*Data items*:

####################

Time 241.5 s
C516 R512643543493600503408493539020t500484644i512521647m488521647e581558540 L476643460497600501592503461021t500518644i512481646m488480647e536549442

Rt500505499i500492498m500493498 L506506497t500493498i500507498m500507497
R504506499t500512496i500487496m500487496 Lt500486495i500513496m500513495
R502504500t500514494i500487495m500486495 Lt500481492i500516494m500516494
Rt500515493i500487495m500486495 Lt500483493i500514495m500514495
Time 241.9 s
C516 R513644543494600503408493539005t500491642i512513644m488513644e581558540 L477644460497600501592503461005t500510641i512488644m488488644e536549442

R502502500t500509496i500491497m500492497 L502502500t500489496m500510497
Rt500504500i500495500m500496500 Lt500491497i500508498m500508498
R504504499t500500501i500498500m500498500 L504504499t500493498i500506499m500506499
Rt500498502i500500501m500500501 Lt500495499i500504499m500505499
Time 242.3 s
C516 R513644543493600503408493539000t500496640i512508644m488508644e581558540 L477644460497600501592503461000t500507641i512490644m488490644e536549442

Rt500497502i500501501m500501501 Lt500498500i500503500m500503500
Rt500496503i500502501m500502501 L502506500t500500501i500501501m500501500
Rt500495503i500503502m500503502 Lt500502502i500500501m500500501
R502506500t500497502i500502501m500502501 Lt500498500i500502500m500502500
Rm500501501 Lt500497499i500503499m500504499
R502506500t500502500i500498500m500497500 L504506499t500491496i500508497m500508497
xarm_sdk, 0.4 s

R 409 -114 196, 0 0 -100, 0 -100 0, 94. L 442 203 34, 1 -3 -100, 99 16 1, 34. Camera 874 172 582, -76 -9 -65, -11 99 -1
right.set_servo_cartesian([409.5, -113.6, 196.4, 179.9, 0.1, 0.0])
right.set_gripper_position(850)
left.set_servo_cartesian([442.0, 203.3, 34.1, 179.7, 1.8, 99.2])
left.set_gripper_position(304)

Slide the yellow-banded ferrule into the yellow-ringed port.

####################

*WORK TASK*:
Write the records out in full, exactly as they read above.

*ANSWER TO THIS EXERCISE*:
Time 241.5 s
C516 R512643543493600503408493539020t500484644i512521647m488521647e581558540 L476643460497600501592503461021t500518644i512481646m488480647e536549442

Rt500505499i500492498m500493498 L506506497t500493498i500507498m500507497
R504506499t500512496i500487496m500487496 Lt500486495i500513496m500513495
R502504500t500514494i500487495m500486495 Lt500481492i500516494m500516494
Rt500515493i500487495m500486495 Lt500483493i500514495m500514495
Time 241.9 s
C516 R513644543494600503408493539005t500491642i512513644m488513644e581558540 L477644460497600501592503461005t500510641i512488644m488488644e536549442

R502502500t500509496i500491497m500492497 L502502500t500489496m500510497
Rt500504500i500495500m500496500 Lt500491497i500508498m500508498
R504504499t500500501i500498500m500498500 L504504499t500493498i500506499m500506499
Rt500498502i500500501m500500501 Lt500495499i500504499m500505499
Time 242.3 s
C516 R513644543493600503408493539000t500496640i512508644m488508644e581558540 L477644460497600501592503461000t500507641i512490644m488490644e536549442

Rt500497502i500501501m500501501 Lt500498500i500503500m500503500
Rt500496503i500502501m500502501 L502506500t500500501i500501501m500501500
Rt500495503i500503502m500503502 Lt500502502i500500501m500500501
R502506500t500497502i500502501m500502501 Lt500498500i500502500m500502500
Rm500501501 Lt500497499i500503499m500504499
R502506500t500502500i500498500m500497500 L504506499t500491496i500508497m500508497
xarm_sdk, 0.4 s

R 409 -114 196, 0 0 -100, 0 -100 0, 94. L 442 203 34, 1 -3 -100, 99 16 1, 34. Camera 874 172 582, -76 -9 -65, -11 99 -1
right.set_servo_cartesian([409.5, -113.6, 196.4, 179.9, 0.1, 0.0])
right.set_gripper_position(850)
left.set_servo_cartesian([442.0, 203.3, 34.1, 179.7, 1.8, 99.2])
left.set_gripper_position(304)

Slide the yellow-banded ferrule into the yellow-ringed port.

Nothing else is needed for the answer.